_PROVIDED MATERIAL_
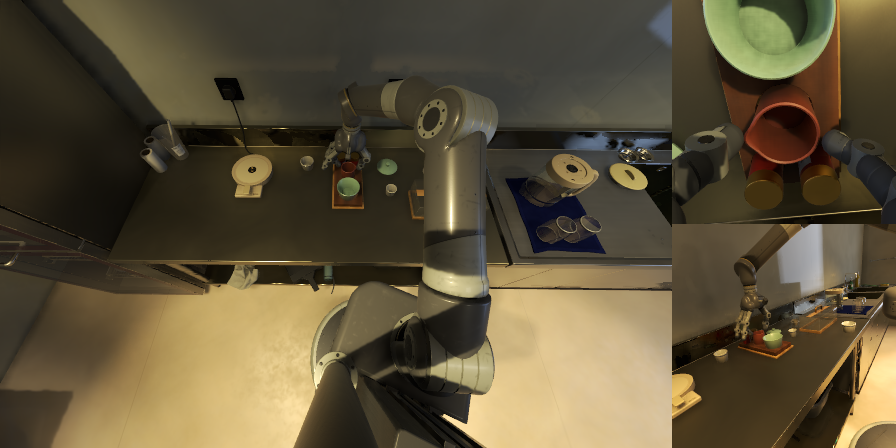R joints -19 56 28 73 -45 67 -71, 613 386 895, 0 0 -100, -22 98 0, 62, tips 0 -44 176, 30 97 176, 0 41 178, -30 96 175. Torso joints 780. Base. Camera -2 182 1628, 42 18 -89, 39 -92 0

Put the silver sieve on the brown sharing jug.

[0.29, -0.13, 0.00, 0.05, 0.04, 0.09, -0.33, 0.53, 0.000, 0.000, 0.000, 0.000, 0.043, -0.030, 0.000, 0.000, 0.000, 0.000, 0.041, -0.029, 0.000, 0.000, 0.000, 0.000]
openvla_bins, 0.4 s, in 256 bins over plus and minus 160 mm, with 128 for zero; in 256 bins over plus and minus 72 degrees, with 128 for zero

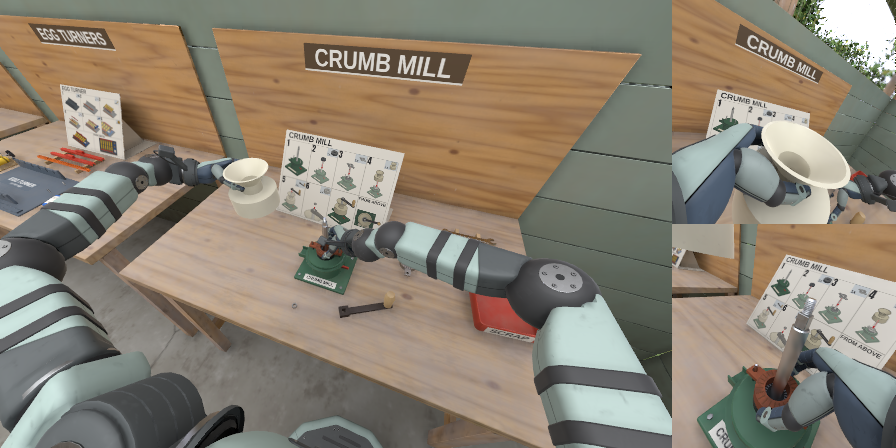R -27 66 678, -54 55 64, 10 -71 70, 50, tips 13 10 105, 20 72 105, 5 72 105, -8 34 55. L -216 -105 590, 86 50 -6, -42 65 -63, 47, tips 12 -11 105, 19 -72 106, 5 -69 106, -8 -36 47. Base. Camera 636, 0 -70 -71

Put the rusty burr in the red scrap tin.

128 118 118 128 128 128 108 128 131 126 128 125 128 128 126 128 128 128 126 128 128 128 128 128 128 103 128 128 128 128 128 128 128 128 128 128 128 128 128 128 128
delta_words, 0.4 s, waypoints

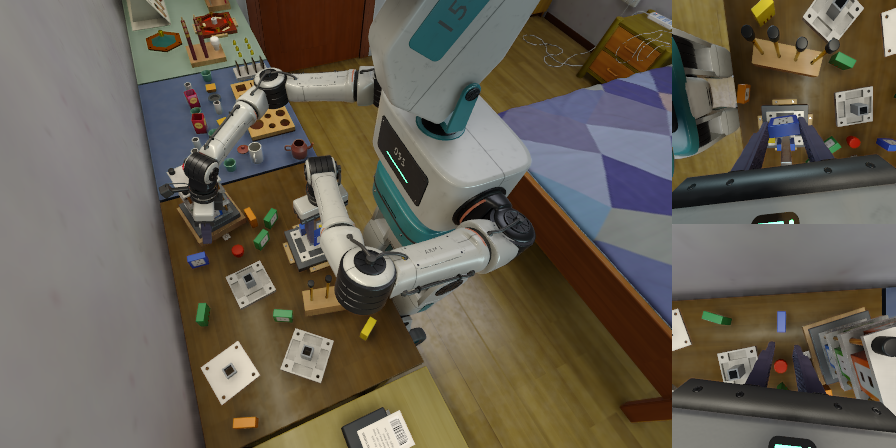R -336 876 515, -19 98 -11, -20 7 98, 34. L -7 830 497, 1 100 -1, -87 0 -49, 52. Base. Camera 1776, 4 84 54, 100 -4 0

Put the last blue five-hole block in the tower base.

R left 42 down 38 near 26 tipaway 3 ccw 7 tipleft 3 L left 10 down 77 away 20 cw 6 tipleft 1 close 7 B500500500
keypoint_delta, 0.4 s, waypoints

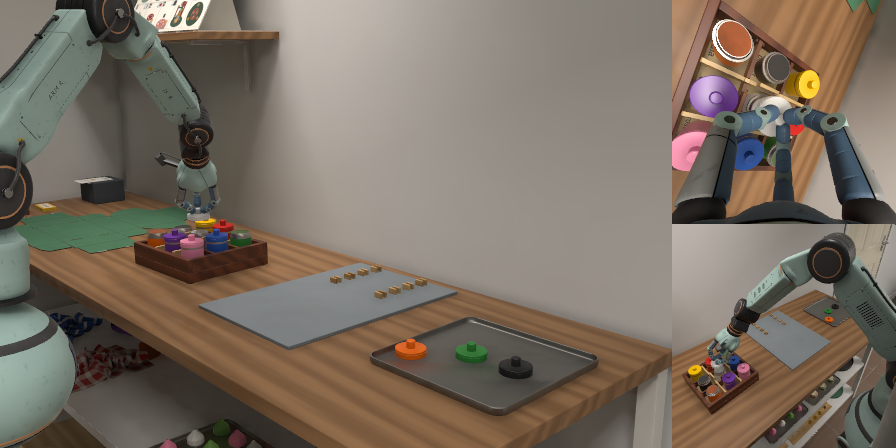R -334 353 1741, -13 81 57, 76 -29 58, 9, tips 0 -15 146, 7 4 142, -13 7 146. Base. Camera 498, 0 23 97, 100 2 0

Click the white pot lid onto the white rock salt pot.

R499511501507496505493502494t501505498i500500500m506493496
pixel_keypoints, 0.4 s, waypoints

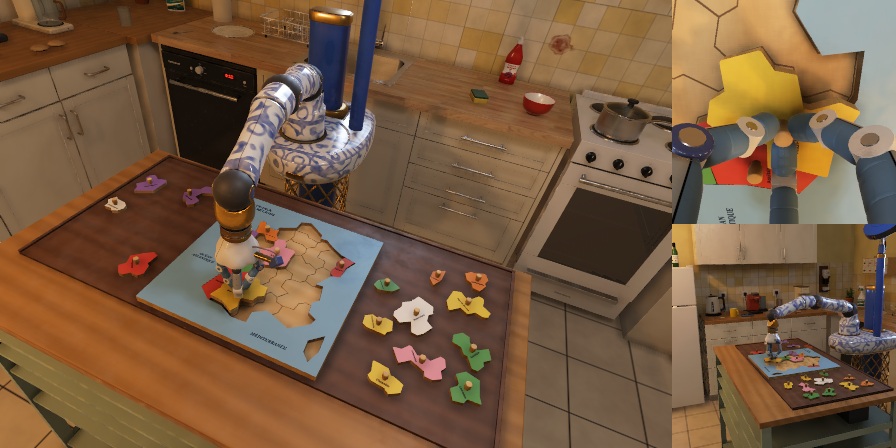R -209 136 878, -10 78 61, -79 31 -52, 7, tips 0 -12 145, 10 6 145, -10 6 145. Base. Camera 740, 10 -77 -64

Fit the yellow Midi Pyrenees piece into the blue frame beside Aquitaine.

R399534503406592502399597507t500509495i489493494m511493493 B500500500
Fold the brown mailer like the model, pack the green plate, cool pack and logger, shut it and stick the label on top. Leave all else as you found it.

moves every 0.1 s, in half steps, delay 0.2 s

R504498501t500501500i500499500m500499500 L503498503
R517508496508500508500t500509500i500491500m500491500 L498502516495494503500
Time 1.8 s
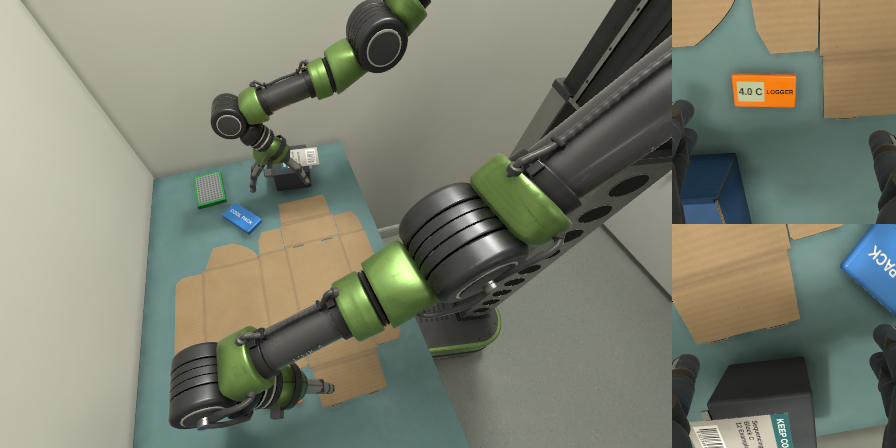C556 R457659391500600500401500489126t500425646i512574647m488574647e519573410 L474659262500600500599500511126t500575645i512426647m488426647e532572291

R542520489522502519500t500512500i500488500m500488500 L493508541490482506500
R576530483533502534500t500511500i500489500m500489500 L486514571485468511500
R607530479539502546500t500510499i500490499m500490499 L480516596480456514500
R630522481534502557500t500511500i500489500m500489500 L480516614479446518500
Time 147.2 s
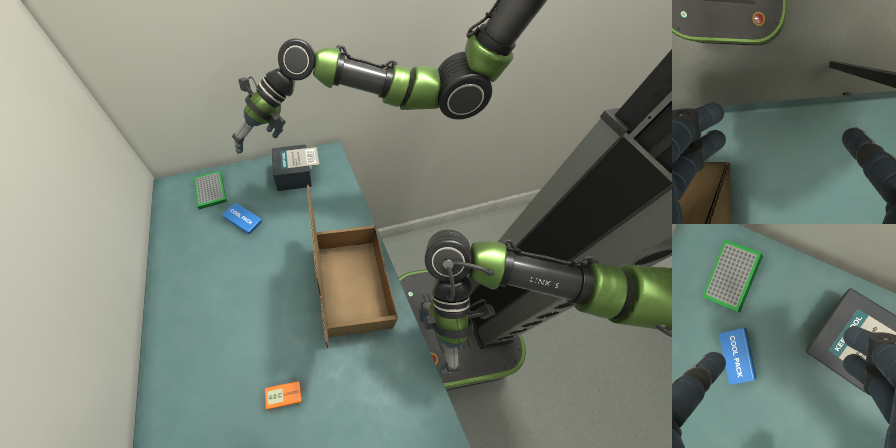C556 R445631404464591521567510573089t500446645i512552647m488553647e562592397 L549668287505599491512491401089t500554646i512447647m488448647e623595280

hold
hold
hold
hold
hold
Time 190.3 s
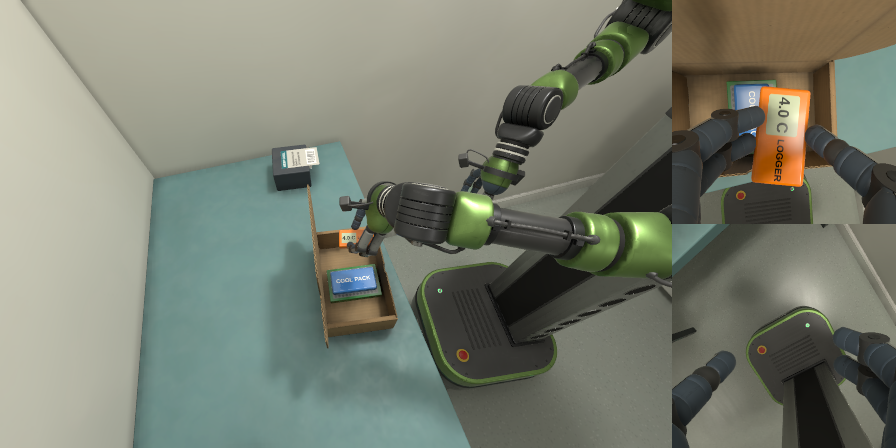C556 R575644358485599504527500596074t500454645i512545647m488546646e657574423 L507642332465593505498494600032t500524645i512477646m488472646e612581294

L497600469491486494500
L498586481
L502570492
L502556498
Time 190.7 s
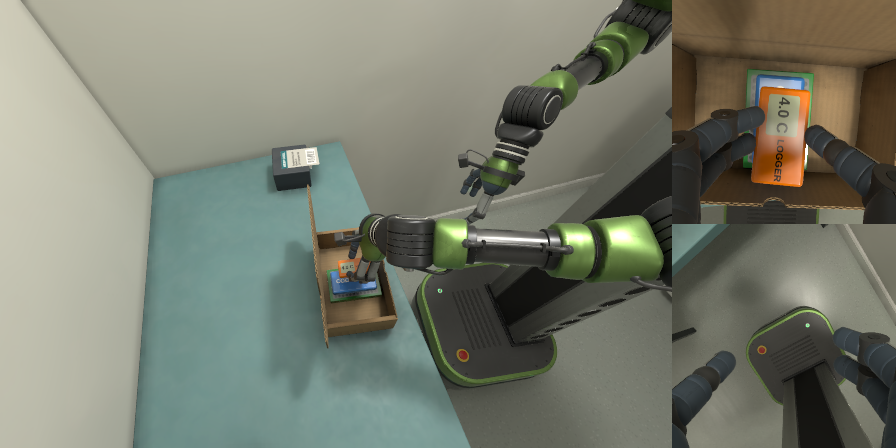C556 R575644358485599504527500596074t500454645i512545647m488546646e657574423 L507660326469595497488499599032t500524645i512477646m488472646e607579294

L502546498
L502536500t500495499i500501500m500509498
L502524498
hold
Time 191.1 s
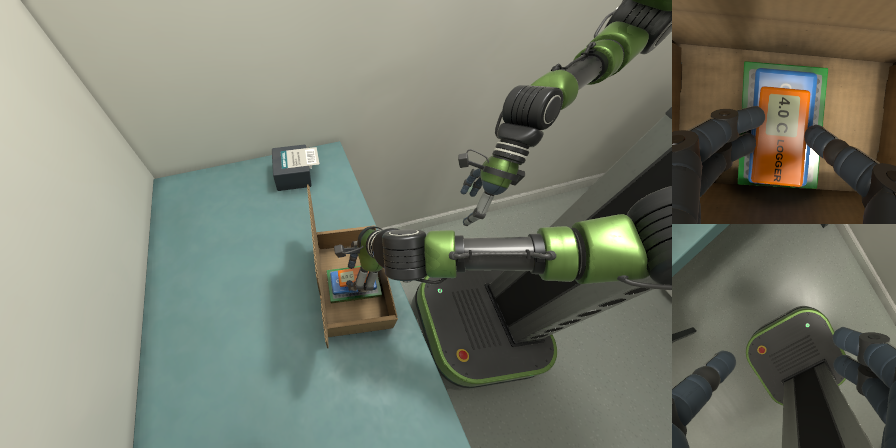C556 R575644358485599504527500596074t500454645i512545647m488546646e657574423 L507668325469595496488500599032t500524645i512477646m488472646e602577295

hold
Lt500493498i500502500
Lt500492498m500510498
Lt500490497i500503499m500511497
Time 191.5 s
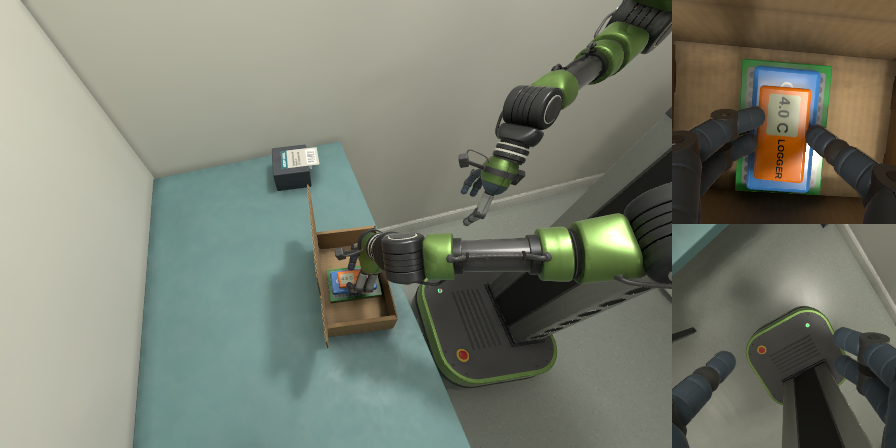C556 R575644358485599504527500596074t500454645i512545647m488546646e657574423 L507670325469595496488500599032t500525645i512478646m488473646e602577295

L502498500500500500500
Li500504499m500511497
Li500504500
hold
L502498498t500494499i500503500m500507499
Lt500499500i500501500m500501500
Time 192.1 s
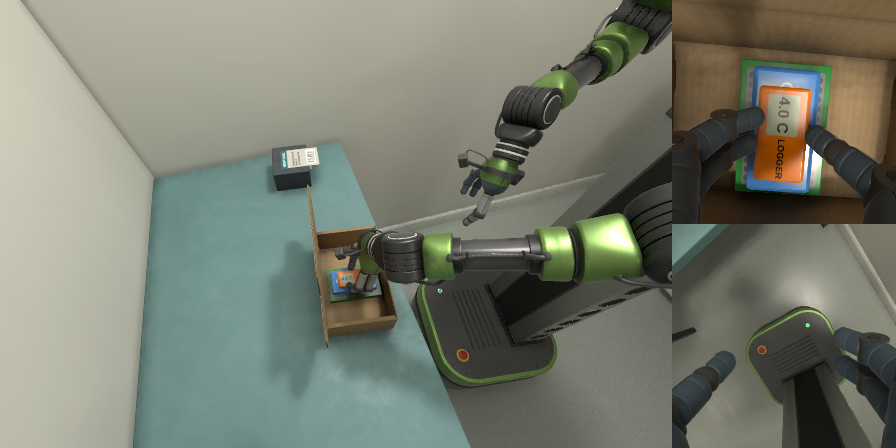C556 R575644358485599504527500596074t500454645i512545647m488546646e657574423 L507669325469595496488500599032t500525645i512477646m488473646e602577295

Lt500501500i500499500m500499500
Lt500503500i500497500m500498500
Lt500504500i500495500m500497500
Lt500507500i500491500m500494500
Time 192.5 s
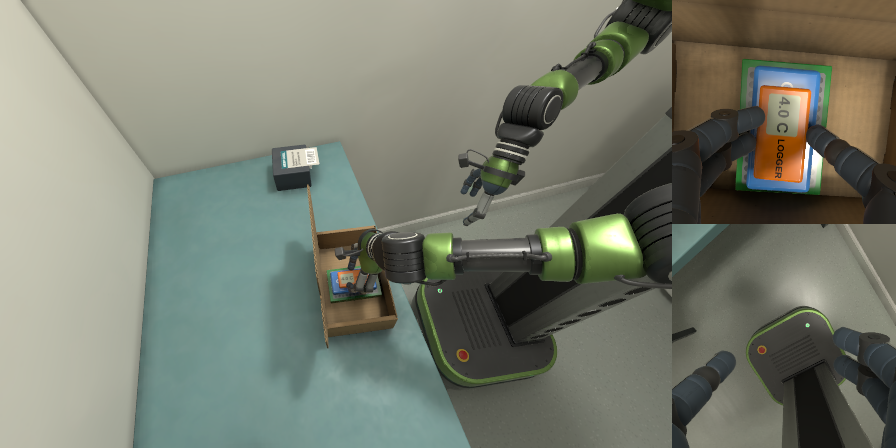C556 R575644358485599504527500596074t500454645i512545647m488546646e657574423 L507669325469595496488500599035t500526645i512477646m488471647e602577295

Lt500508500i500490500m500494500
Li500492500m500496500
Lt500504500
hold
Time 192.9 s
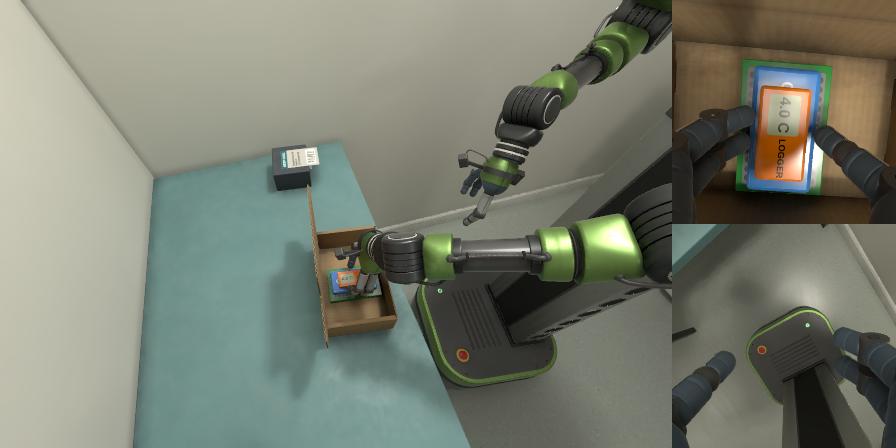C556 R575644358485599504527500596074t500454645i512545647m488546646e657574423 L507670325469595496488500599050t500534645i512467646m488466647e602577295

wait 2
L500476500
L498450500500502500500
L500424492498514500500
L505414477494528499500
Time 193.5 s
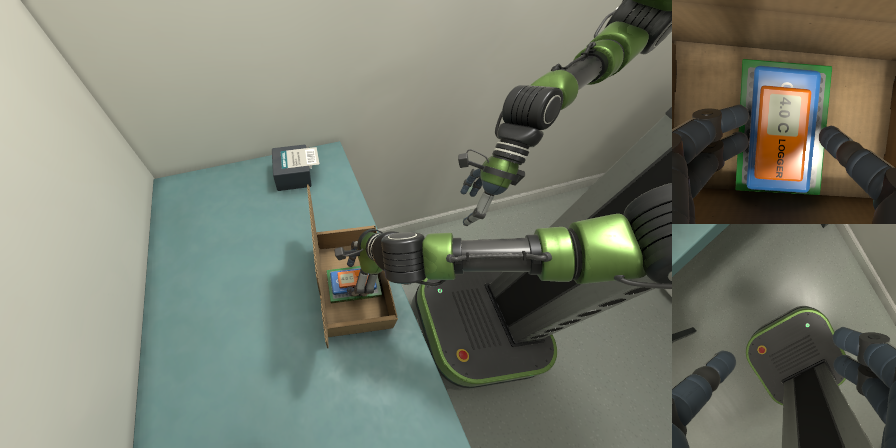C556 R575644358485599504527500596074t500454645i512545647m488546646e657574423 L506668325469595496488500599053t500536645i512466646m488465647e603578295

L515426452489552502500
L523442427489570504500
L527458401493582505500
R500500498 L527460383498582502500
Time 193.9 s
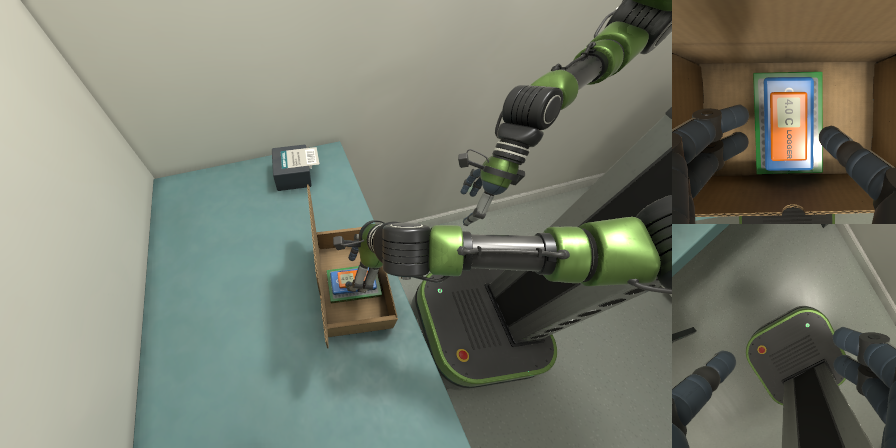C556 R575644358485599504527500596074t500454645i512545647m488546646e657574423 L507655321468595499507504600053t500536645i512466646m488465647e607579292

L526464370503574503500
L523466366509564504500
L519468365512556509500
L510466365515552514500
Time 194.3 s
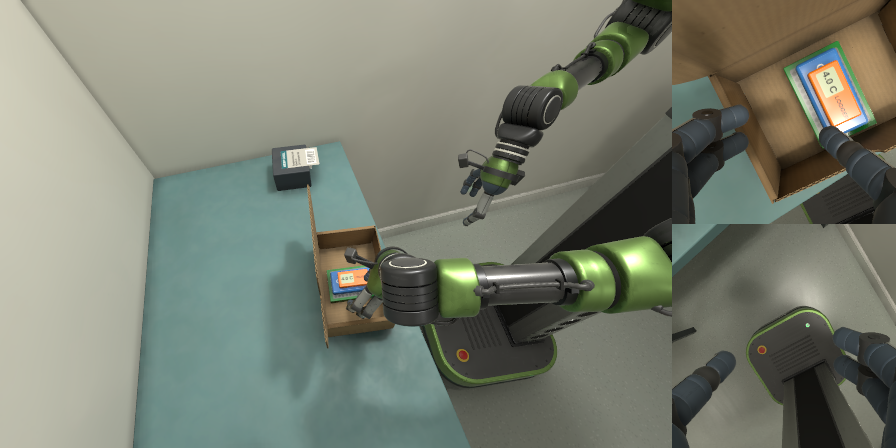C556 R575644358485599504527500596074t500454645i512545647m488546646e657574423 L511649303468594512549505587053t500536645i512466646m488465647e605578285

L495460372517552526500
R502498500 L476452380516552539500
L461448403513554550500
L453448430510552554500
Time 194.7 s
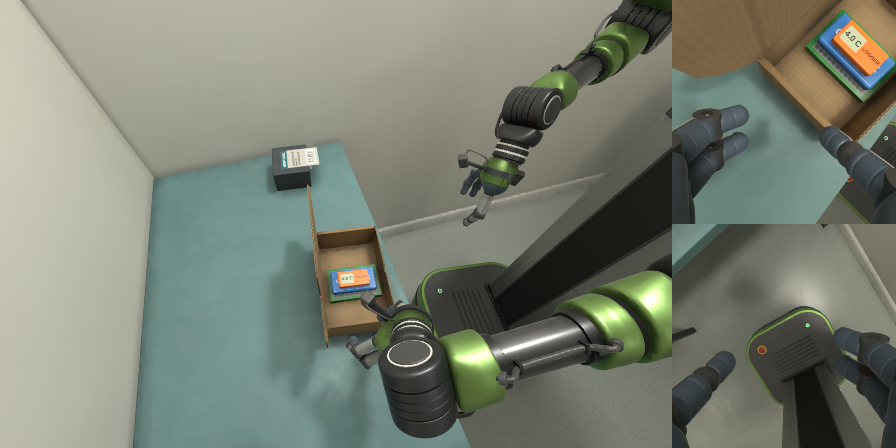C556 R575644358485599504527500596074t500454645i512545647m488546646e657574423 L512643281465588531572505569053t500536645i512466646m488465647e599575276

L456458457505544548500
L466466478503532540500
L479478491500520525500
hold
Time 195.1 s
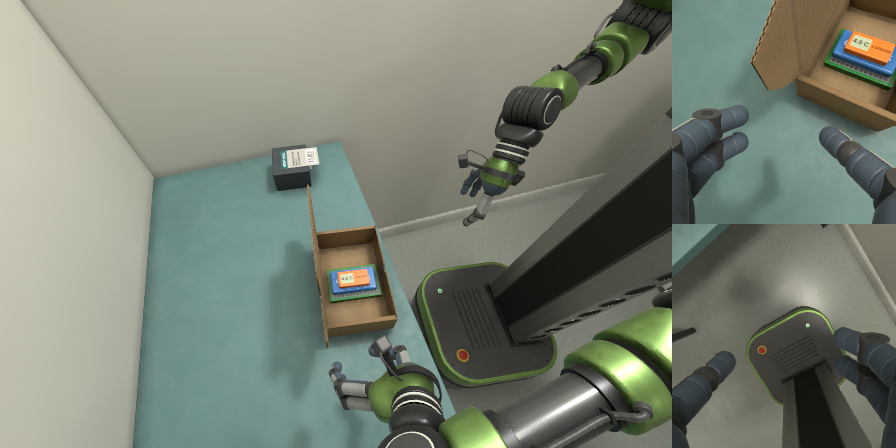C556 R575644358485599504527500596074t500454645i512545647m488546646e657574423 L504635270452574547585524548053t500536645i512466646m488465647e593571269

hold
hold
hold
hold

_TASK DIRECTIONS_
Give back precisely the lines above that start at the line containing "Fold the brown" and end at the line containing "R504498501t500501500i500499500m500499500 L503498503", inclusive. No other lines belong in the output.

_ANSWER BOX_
Fold the brown mailer like the model, pack the green plate, cool pack and logger, shut it and stick the label on top. Leave all else as you found it.

moves every 0.1 s, in half steps, delay 0.2 s

R504498501t500501500i500499500m500499500 L503498503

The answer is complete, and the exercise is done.